Painting to 1918

In the late 19th and early 20th centuries the creations of Jozef Hanula (1864-1944) were also developed and culminated. They were based on Munich realistic painting, and also the lessons of symbolism. He mainly developed in the portrait and historical genre, as well as landscape painting, focusing on the ethnographic and folk genre. His mature works express a desire for national freedom, but also the love and closeness of rural people with nature. Hanula is regarded as the first openly and stylistically nationally-oriented painter in Slovakia.

The period of painting history in Slovakia up to the breakthrough year of 1918, when the first independent Czechoslovak Republic was created, concluded with the two expressive landscape painters Ľudovít Čordák (1864 – 1937) and Karol Miloslav Lehotský (1879 – 1929). Čordák applied a mature and generously-rendered realistic concept of forest and rocky landscapes with a touch of romanticism and inclination towards monumentalization. His rendering gradually leads to a more modern rendering of the landscape interplay between composition, subtle color composition and lighting accents. In conclusion his work freed the hand and the form of image composition, emphasizing the expressiveness of color and gesture, as well as light ambiance, intended on luminism. Lehotský represents an individual application of secession art as well as symbolic feelings and moods, particularly applied to the subjects of twilight landscape motifs. The study of light in landscapes referred him towards pleinairism in his daily motifs. His paintings are a singular example of poetic melancholy expression in the Slovak painting of the 1920s.

The last developmental precursor of early Slovak modernism in the first two decades of the 20th century was the group of nationally passionate painters influenced artistically partly by secession and symbolism. The content of the concept was interested in folklore and authentic folk art, also supported by the publishing of the famous almanac Der Blaue Reiter in Munich in 1912, where the publishers (V. Kandinsky and F. Marc) presented forms of folk art from different locations of the world.

The painters Jaroslav Augusta (1878 – 1970), Gustáv Mallý (1879 – 1952), Peter Július Kern (1881 – 1963) created the first wave of Slovak pre-modern art within this secession-folk expressive and iconic framework. The greater part of their painting work expressively remained on the border between the descriptive representation of rural landscape-figural motifs and their secession form of stylization. In their works, however, we find artistic maturity, the virtuosity of landscape and figural images, as well as a strong incentive for the heroizing and mythologizing of the concept of the Slovak nation. Jaroslav Augusta was mostly inclined towards the folk genre.

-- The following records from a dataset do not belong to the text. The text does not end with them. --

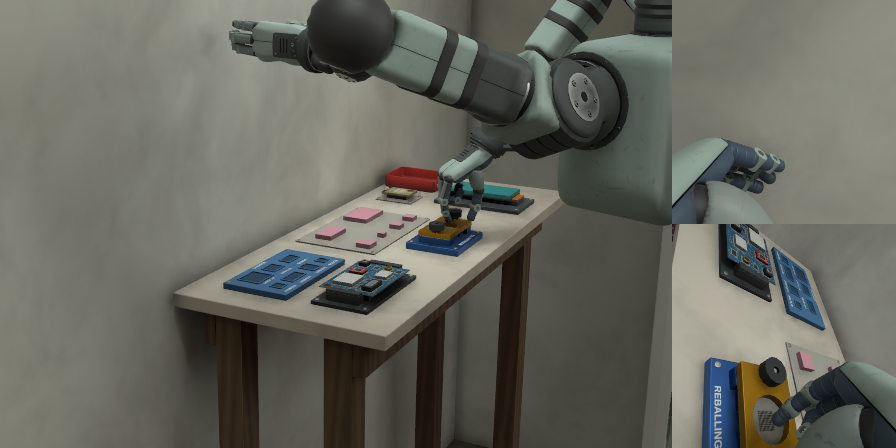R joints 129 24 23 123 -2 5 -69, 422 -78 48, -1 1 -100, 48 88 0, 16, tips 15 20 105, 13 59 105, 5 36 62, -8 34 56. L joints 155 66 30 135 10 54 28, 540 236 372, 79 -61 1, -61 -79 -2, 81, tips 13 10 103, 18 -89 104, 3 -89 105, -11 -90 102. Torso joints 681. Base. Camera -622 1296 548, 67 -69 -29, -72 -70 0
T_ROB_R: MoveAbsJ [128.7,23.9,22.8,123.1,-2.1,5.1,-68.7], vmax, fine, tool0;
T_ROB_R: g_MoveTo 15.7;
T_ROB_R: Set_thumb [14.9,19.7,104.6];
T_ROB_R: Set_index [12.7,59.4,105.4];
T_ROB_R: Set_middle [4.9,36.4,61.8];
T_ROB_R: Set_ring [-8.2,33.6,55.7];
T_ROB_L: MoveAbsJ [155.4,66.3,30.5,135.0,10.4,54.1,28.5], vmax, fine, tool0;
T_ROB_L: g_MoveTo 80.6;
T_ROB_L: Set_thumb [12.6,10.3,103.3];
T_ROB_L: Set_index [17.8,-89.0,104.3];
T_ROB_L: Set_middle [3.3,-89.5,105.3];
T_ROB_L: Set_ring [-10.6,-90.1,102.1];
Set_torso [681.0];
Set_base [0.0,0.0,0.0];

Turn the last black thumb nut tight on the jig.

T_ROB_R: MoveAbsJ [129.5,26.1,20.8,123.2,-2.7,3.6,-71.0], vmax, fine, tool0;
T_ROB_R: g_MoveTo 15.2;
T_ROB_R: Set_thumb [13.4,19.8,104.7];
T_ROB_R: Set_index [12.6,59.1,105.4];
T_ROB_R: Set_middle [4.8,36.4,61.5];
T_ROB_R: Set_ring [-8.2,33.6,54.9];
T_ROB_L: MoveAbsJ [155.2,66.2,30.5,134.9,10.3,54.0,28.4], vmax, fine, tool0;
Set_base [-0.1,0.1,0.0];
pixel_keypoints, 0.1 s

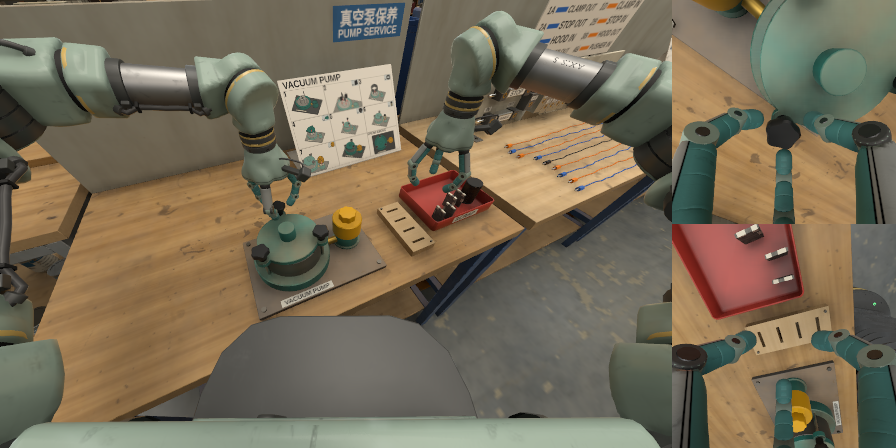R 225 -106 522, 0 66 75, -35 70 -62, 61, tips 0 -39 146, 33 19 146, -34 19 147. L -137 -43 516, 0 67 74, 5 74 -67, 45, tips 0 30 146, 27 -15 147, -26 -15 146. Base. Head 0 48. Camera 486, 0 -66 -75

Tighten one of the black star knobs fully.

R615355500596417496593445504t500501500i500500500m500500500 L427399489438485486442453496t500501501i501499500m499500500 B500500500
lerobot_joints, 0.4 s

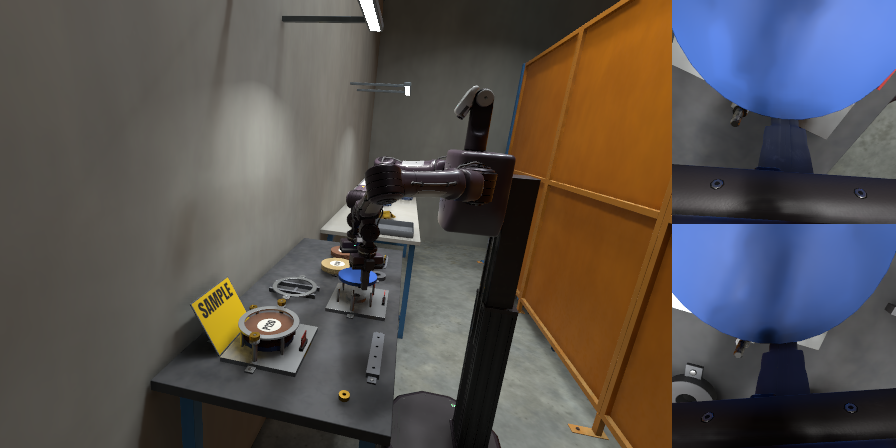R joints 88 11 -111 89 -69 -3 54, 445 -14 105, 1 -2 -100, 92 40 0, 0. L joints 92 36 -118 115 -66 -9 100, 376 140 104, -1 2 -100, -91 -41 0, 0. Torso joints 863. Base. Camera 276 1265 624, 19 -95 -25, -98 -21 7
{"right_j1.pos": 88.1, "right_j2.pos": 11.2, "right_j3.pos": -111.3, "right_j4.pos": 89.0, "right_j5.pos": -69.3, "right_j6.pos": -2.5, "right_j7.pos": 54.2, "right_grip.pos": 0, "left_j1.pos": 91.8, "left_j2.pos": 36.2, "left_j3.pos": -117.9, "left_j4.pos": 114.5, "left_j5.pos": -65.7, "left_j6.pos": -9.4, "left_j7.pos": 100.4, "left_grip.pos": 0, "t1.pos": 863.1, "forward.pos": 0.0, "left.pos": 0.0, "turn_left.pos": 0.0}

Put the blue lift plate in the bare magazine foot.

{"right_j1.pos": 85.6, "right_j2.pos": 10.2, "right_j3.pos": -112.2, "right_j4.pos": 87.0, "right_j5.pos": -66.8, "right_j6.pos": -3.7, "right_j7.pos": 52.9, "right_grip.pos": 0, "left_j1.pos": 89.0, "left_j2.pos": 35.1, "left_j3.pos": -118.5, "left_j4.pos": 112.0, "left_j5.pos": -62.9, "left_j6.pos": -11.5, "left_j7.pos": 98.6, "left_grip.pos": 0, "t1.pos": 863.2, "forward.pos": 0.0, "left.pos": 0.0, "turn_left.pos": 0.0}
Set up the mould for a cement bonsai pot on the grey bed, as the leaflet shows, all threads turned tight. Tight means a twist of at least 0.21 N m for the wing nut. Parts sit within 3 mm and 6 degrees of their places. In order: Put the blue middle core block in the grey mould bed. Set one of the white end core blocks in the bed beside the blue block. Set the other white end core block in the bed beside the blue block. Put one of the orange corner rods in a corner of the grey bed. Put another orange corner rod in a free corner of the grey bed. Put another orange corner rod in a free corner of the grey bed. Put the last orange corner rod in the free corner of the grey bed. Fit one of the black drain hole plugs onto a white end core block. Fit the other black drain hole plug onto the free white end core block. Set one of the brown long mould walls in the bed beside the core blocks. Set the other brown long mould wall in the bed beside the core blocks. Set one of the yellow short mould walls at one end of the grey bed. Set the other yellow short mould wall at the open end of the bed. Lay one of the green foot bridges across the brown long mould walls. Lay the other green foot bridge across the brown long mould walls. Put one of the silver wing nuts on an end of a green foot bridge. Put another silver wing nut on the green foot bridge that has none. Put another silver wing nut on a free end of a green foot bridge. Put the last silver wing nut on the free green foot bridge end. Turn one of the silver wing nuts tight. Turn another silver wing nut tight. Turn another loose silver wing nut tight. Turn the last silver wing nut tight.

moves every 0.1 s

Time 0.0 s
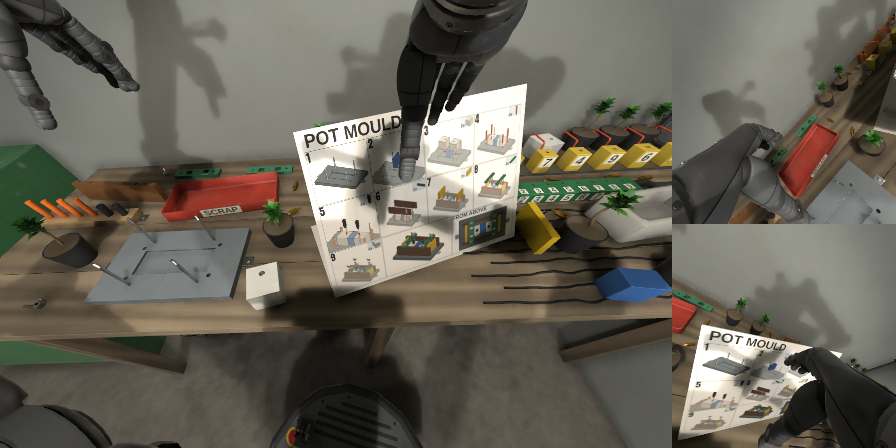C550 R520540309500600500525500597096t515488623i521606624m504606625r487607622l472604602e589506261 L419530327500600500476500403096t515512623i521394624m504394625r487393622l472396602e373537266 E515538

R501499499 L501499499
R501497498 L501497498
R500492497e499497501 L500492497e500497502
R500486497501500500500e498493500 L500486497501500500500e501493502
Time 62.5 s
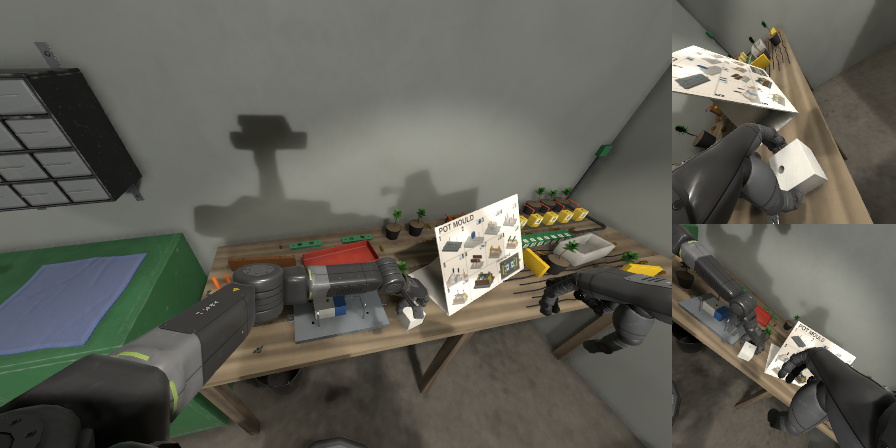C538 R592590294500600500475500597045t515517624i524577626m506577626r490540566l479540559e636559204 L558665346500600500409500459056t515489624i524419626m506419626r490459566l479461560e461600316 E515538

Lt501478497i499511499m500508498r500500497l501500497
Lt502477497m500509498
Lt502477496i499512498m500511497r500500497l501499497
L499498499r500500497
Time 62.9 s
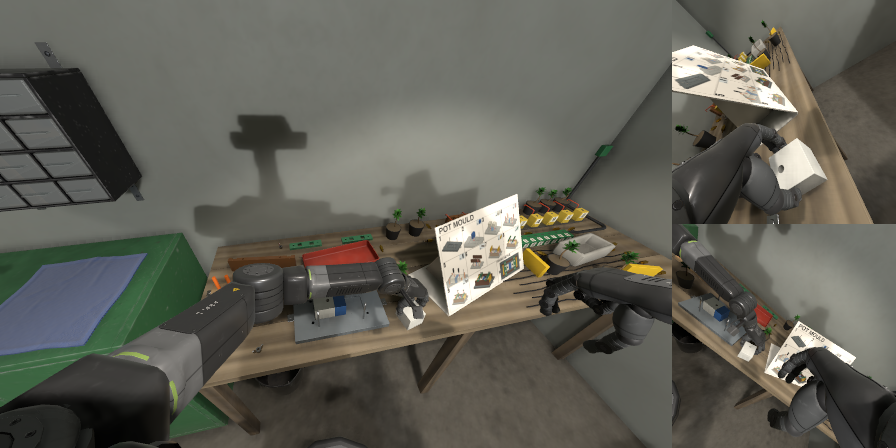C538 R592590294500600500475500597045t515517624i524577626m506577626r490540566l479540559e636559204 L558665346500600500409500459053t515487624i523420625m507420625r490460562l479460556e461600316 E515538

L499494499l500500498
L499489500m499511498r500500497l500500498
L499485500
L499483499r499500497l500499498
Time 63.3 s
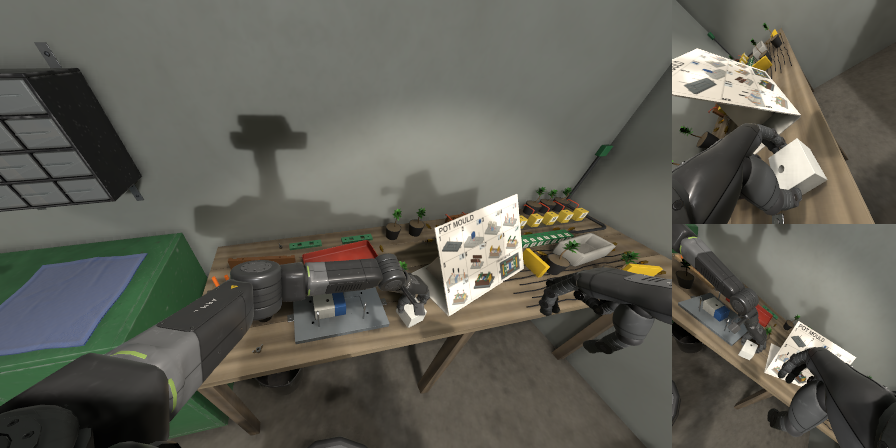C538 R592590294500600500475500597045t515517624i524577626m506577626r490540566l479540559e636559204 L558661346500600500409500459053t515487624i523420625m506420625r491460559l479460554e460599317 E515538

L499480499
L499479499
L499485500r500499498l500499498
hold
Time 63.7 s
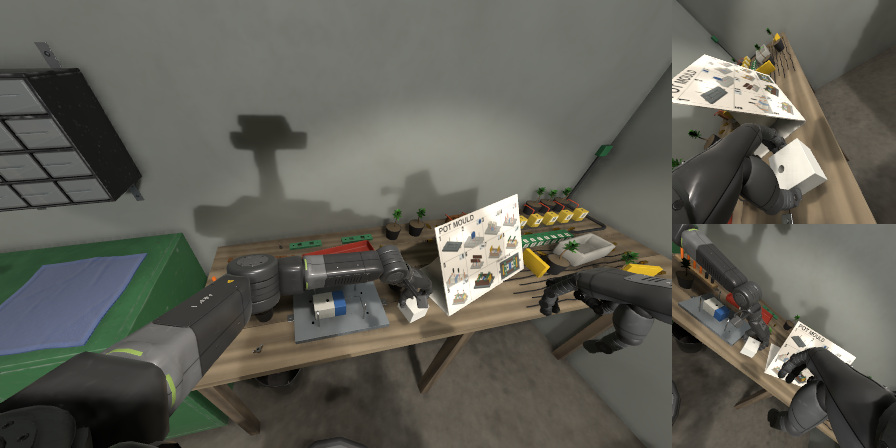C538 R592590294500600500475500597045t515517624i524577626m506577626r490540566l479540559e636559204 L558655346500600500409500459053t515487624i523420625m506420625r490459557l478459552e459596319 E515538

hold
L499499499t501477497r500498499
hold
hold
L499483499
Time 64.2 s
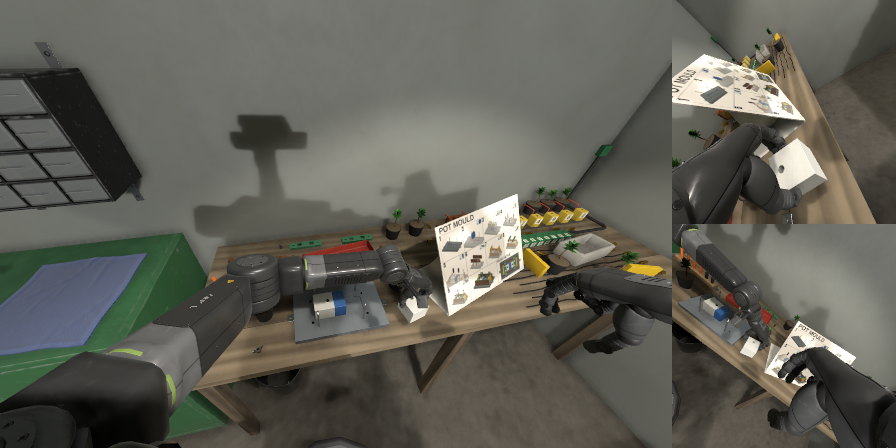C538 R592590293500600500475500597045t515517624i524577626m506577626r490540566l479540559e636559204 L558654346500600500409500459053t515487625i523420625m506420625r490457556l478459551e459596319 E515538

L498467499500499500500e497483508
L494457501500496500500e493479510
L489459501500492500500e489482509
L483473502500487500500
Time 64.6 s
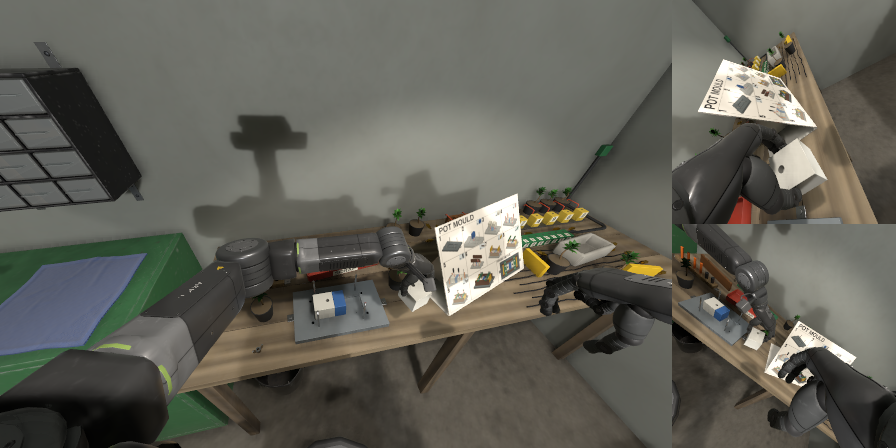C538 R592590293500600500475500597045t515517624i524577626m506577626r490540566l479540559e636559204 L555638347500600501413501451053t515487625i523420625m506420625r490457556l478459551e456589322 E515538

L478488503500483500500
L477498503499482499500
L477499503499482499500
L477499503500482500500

Želmíra Duchajová-Švehlová (1880 – 1955) was a distinct and singular female personality with academic education in Slovak painting, whose painting touched on post-Impressionist foundations and corresponded well with the current period style of Fauvism. She was dedicated to portrait, figure and capricious genre compositions with art motifs.

The painter’s climax of this ideological process in the call for nationalism was the work of Martin Benka (1888 – 1972), whose mature works, however, developed after 1918.